Interest rates are inevitably headed higher as the Federal Reserve ends its bond buying program, and recent history has shown that, when this happens, the move can be swift and ugly.
The Chicago Board Options Exchange (CBOE) has launched a product designed to allow fixed-income investors to hedge against interest-rate volatility, similar to its equity volatility index that is now widely used by investors seeking to hedge or trade equity-market volatility. The CBOE/CBOT 10-year Treasury Note Volatility Index (VXTYN) began trading in mid-November. It allows fixed-income investors, particularly investors in rate-sensitive bonds such as residential mortgage-backed securities (RMBS), to hedge for the first time pure interest-rate volatility risk based on U.S. government debt with a single product.
In the spring of 2013, when the Federal Reserve first signaled plans to begin tapering its quantitative easing (QE) program, the interest rate on the 10-year Treasury rose rapidly from 1.7% in May to more than 2.6% two months later, reaching a high of 3% in October. Treasury rates have since trended down, holding below 2.5%, but an unexpected development making the Fed to raise rates sooner than anticipated could send them soaring again, resulting in a loss of principal for products paying a fixed rate of interest.
“One of the challenges in the fixed-income space now is selling product, because a lot of people realize rates may go up in near future, and they’re concerned about standing in front of the train,” said John Angelos, director of institutional marketing U.S. and head of Asia Pacific at the CBOE. “So incorporating a product like this as an overlaying strategy, as a tail risk type of measure, could help offset some of the concerns about adverse price movements stemming from the back up in rates.”
Angelos said that the CBOE had conversations with several structured-products desks before the product launched about how it could be used. One idea is an exchange-traded fund or note that’s structured to provide exposure to the VXTYN index. More complex over-the-counter products, he said, could be designed, for example, to provide a “tail risk” hedge for a broad basket of fixed income or potentially more homogenous portfolios of RMBS or other structured bonds.
“By comparing the cash-index value of the VXTYN, which has been back-tested to 2003, a structured desk can see how it correlates with the security’s underlying asset. The VXTYN could be incorporated in those baskets with the highest correlations, to smooth out returns,” Angelos said.

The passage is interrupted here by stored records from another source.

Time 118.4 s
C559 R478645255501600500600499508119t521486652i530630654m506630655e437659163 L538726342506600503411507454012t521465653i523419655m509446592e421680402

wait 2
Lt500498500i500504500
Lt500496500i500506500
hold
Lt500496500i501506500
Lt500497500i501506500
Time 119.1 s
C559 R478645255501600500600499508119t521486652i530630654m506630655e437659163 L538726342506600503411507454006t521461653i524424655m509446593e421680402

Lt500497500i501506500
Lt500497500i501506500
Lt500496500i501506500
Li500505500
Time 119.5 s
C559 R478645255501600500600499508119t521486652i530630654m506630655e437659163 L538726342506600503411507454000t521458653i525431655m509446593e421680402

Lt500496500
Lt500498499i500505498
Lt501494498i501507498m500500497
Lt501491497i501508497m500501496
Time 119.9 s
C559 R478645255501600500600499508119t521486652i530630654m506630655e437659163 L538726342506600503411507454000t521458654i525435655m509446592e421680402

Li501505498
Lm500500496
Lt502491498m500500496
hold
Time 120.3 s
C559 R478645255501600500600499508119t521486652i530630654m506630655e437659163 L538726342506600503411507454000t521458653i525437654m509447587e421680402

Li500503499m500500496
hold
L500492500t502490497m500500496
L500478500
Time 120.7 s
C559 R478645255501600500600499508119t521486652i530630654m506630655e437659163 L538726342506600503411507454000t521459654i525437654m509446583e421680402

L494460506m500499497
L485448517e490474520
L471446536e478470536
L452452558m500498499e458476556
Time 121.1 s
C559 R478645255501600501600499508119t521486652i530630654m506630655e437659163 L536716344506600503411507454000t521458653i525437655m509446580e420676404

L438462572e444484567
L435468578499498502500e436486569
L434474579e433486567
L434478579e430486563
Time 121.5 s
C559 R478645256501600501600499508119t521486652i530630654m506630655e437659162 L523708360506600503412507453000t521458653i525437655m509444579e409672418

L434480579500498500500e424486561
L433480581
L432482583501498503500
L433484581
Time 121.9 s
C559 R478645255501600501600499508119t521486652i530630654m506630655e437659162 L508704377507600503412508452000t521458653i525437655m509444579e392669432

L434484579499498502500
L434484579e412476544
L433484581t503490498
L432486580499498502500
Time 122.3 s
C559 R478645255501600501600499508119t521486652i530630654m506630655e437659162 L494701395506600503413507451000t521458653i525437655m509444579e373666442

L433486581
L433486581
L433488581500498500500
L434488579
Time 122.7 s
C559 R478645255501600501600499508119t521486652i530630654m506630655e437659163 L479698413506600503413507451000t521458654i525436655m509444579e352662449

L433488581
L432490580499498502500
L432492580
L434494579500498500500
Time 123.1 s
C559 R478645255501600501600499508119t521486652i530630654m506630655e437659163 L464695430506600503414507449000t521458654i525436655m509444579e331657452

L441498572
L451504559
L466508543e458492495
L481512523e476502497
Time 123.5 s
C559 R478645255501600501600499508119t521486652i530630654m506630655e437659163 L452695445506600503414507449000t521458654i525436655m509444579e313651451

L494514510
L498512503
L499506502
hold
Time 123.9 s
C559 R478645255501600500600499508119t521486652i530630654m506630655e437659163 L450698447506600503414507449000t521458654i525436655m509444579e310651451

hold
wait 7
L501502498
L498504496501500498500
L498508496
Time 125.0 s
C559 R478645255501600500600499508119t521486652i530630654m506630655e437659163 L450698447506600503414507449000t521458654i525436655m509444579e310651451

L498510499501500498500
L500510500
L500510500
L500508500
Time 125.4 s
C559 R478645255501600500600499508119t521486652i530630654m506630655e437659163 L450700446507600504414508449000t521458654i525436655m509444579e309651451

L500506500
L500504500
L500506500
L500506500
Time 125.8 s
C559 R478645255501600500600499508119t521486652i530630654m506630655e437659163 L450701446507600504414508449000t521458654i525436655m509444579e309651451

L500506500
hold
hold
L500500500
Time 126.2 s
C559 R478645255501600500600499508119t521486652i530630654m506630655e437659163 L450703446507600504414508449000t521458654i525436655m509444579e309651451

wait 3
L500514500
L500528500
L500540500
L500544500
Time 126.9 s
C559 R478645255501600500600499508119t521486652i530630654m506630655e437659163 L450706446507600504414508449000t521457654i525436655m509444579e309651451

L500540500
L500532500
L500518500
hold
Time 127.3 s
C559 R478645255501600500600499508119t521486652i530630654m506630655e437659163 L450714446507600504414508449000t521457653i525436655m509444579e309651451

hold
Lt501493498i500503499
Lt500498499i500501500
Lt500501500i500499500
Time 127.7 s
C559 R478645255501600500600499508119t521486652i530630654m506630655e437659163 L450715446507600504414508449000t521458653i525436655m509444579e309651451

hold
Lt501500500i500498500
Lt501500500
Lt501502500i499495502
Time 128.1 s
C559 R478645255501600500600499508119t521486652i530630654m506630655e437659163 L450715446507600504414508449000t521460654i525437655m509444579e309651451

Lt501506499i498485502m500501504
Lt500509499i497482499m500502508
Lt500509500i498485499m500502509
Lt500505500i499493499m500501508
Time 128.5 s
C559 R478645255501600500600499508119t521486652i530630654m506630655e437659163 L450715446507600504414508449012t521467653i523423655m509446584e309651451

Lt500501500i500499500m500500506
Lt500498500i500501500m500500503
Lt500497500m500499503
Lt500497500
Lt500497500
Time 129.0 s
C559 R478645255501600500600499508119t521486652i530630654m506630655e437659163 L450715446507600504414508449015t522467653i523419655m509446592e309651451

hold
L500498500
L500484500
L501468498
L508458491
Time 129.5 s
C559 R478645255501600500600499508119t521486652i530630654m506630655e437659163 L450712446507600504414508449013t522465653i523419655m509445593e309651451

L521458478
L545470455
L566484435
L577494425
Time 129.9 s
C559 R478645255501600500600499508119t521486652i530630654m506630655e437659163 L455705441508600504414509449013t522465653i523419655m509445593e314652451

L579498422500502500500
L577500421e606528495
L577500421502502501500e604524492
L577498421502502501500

Craig Stapleton, portfolio manager, quantitative strategies, at Advantus Capital Management, said that bundling the CBOE’s Volatility Index (VIX), which measures anticipated volatility in the S&P 500 over the next 30 days, with the underlying index has significantly increased returns and reduced volatility in its managed volatility fund. Performing the same exercise with the Barclays Capital U.S. MBS Index and VXTYN using data going back to 2003, however, did not appear to either boost returns or damp volatility. However, interest rates have generally been declining since 2003.
“If people believe there’s going to be scare about inflation, or a currency crisis of some sort, or a new Fed policy regime, you could see dramatic increases in volatility alongside declining fixed-income-market prices because rates are rising,” Stapleton said. “In that case, these types of products should work.”
The VXTYN is also designed to hedge volatility stemming from falling interest rates. However, if rates move sharply in one direction and then remain at that level for an extended period, the price of the VXTYN declines.
Yoshiki Obayashi, managing director of Applied Academics, which helped develop the VXTYN index, said that its correlation with the iShares Core U.S. Aggregate Bond ETF strengthens significantly alongside concerns about interest-rate risk. He said that this correlation bumped up in 2011, coinciding with worries about the impact of a U.S. debt rating downgrade, and then leaped last year amid concerns about QE tapering. However, there was little correlation in 2008, when Lehman Brothers collapsed, because that wasn’t an interest rate-driven story.
“The takeaway is the relationship between interest-rate volatility and bond performance really changes over time, and the VXTYN appears to become tightly linked to bond-portfolio performance when interest-rate risk is at the forefront of investors’ concerns,” Obayashi said.